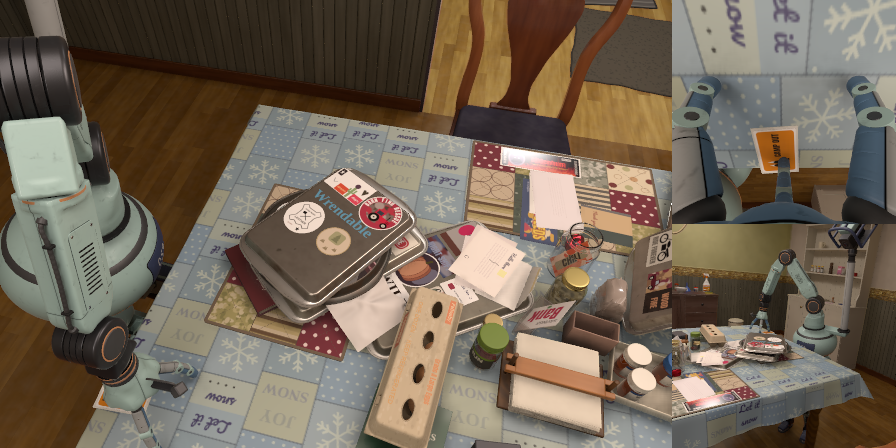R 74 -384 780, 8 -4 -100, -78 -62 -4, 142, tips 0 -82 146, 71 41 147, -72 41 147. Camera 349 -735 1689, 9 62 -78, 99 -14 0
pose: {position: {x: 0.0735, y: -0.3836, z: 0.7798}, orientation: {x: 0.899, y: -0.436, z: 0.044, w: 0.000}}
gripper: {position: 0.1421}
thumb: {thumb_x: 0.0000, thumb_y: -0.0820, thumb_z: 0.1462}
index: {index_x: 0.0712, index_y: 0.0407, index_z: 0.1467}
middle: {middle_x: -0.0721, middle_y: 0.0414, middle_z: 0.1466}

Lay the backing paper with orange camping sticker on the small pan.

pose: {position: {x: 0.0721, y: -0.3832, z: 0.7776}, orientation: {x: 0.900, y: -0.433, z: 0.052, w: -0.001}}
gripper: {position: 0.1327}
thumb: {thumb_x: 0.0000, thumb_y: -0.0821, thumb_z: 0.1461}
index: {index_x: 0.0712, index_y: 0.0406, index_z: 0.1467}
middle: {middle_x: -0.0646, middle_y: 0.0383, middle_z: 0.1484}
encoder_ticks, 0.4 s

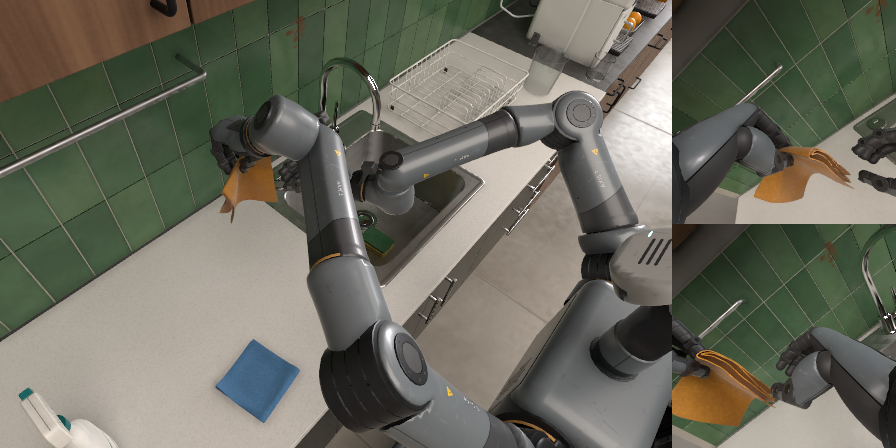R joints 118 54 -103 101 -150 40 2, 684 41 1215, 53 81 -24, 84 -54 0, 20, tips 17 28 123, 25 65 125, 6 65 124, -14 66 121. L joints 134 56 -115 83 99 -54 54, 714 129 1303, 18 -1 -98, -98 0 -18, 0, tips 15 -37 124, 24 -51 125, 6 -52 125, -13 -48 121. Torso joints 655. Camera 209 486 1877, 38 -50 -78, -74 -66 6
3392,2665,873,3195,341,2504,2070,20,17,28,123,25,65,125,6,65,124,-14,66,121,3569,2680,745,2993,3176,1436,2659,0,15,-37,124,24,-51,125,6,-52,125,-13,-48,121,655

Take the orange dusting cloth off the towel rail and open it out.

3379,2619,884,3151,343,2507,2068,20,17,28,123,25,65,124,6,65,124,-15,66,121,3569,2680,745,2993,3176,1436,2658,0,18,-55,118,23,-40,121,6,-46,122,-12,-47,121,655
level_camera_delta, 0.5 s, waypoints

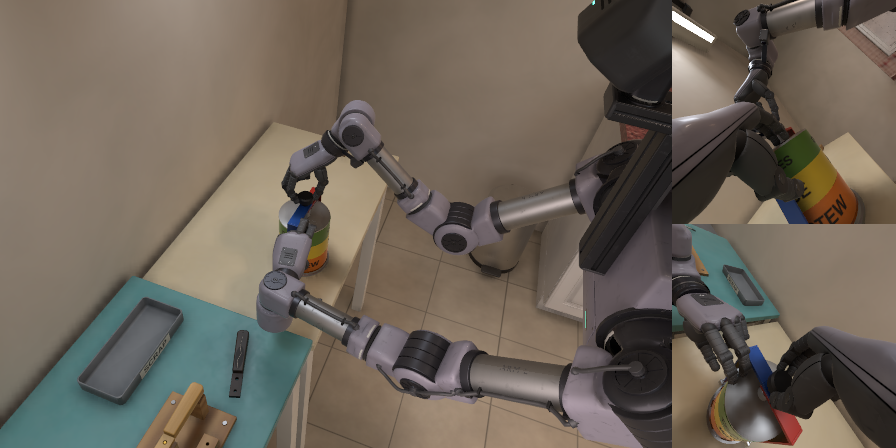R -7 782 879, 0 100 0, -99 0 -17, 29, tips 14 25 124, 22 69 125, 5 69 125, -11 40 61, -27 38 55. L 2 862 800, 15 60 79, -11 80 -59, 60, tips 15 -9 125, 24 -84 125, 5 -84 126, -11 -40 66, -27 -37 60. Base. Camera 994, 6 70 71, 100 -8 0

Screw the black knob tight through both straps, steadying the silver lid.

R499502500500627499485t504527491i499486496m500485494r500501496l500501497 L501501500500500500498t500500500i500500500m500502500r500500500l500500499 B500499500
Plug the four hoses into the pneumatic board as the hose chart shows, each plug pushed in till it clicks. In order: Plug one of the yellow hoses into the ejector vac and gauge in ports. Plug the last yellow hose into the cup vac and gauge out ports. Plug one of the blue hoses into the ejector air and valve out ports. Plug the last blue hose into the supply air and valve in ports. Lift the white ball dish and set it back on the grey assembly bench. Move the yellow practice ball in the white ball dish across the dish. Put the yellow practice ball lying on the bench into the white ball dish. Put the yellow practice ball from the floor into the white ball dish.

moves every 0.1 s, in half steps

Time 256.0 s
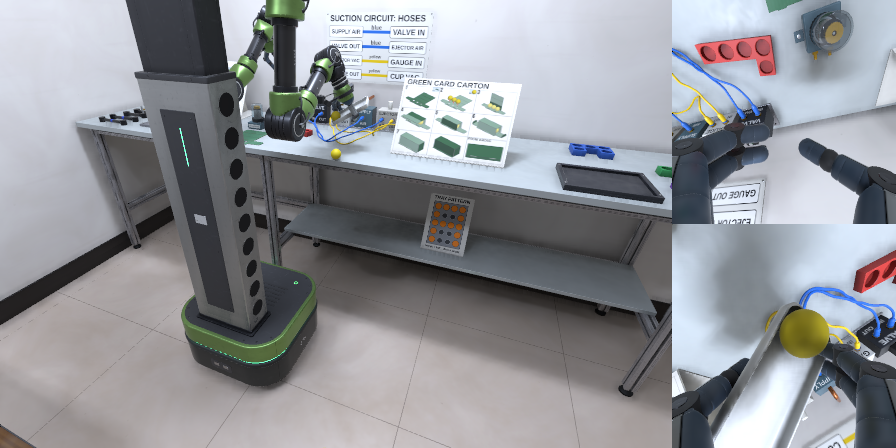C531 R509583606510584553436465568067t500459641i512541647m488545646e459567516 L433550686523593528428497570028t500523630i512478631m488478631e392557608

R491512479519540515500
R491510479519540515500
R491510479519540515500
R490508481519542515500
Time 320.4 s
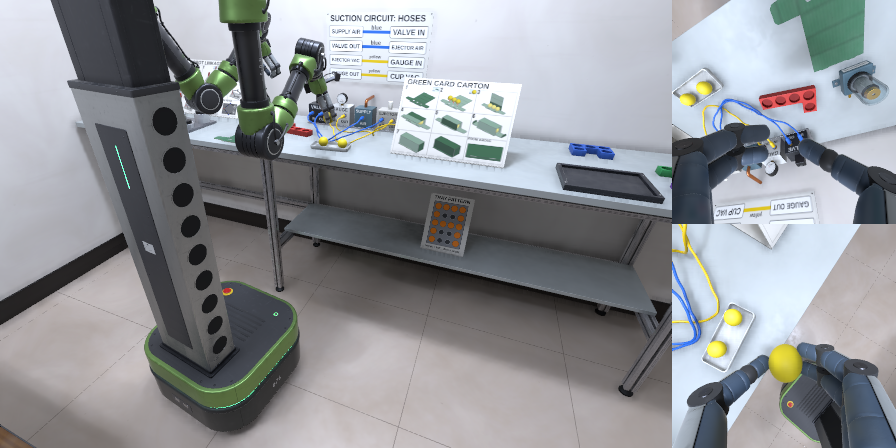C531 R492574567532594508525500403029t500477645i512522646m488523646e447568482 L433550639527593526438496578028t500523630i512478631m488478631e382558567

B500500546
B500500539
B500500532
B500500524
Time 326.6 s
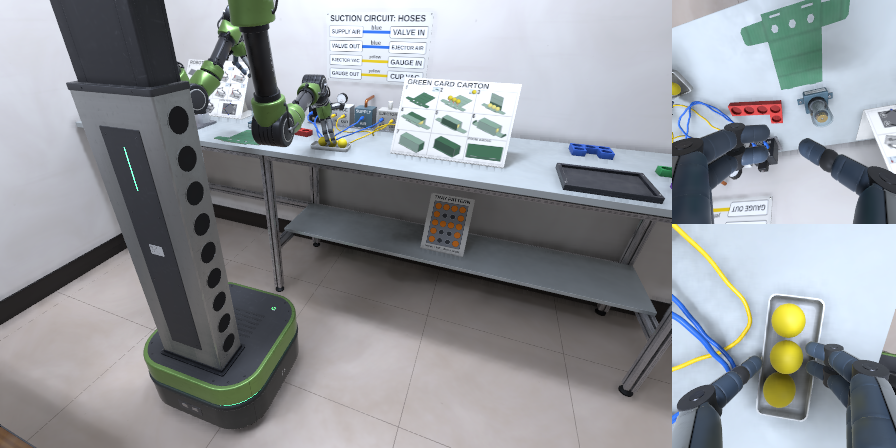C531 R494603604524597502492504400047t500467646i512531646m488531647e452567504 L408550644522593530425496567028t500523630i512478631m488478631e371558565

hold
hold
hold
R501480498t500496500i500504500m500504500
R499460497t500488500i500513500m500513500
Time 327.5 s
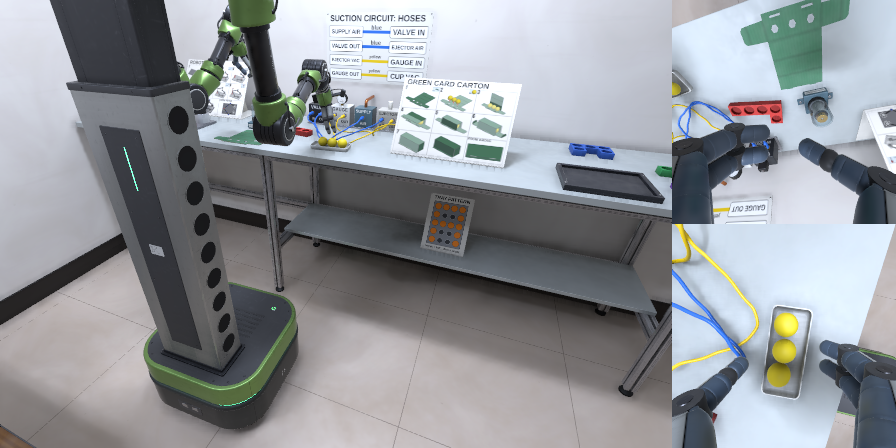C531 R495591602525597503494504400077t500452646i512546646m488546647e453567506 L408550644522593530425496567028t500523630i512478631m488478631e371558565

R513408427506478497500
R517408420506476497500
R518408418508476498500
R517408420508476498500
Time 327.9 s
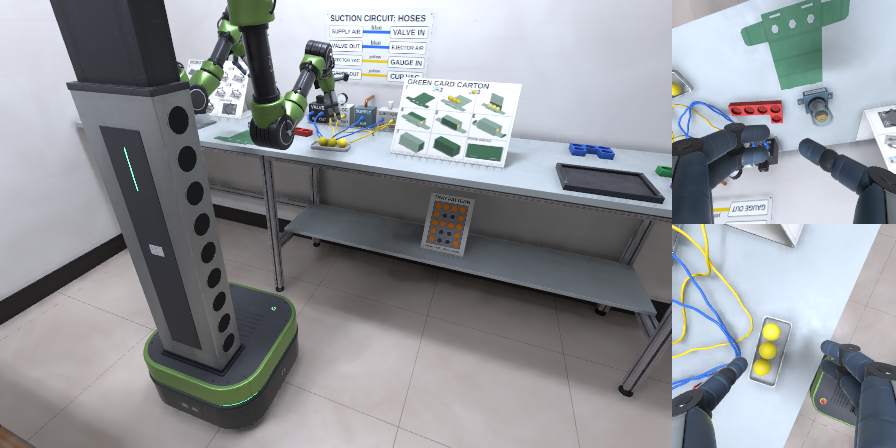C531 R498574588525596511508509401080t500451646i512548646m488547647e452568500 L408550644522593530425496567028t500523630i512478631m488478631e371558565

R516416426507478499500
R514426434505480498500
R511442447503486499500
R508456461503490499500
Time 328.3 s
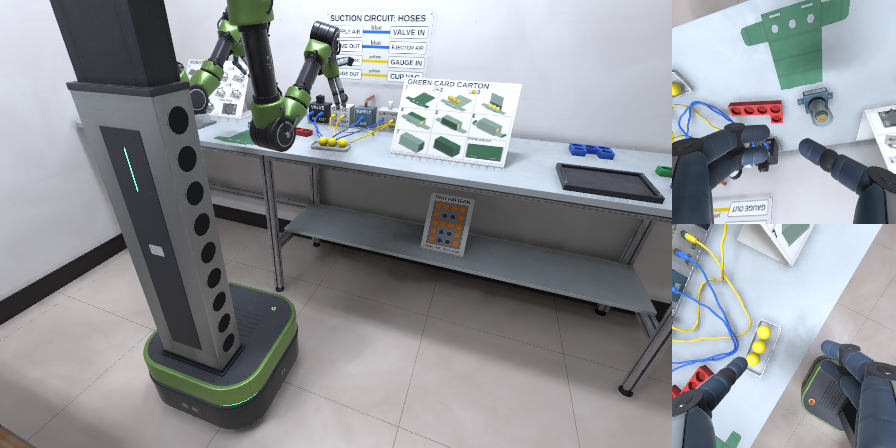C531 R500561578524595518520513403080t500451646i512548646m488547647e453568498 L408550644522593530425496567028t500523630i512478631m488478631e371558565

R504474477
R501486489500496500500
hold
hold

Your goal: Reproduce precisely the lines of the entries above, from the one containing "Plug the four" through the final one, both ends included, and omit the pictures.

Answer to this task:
Plug the four hoses into the pneumatic board as the hose chart shows, each plug pushed in till it clicks. In order: Plug one of the yellow hoses into the ejector vac and gauge in ports. Plug the last yellow hose into the cup vac and gauge out ports. Plug one of the blue hoses into the ejector air and valve out ports. Plug the last blue hose into the supply air and valve in ports. Lift the white ball dish and set it back on the grey assembly bench. Move the yellow practice ball in the white ball dish across the dish. Put the yellow practice ball lying on the bench into the white ball dish. Put the yellow practice ball from the floor into the white ball dish.

moves every 0.1 s, in half steps

Time 256.0 s
C531 R509583606510584553436465568067t500459641i512541647m488545646e459567516 L433550686523593528428497570028t500523630i512478631m488478631e392557608

R491512479519540515500
R491510479519540515500
R491510479519540515500
R490508481519542515500
Time 320.4 s
C531 R492574567532594508525500403029t500477645i512522646m488523646e447568482 L433550639527593526438496578028t500523630i512478631m488478631e382558567

B500500546
B500500539
B500500532
B500500524
Time 326.6 s
C531 R494603604524597502492504400047t500467646i512531646m488531647e452567504 L408550644522593530425496567028t500523630i512478631m488478631e371558565

hold
hold
hold
R501480498t500496500i500504500m500504500
R499460497t500488500i500513500m500513500
Time 327.5 s
C531 R495591602525597503494504400077t500452646i512546646m488546647e453567506 L408550644522593530425496567028t500523630i512478631m488478631e371558565

R513408427506478497500
R517408420506476497500
R518408418508476498500
R517408420508476498500
Time 327.9 s
C531 R498574588525596511508509401080t500451646i512548646m488547647e452568500 L408550644522593530425496567028t500523630i512478631m488478631e371558565

R516416426507478499500
R514426434505480498500
R511442447503486499500
R508456461503490499500
Time 328.3 s
C531 R500561578524595518520513403080t500451646i512548646m488547647e453568498 L408550644522593530425496567028t500523630i512478631m488478631e371558565

R504474477
R501486489500496500500
hold
hold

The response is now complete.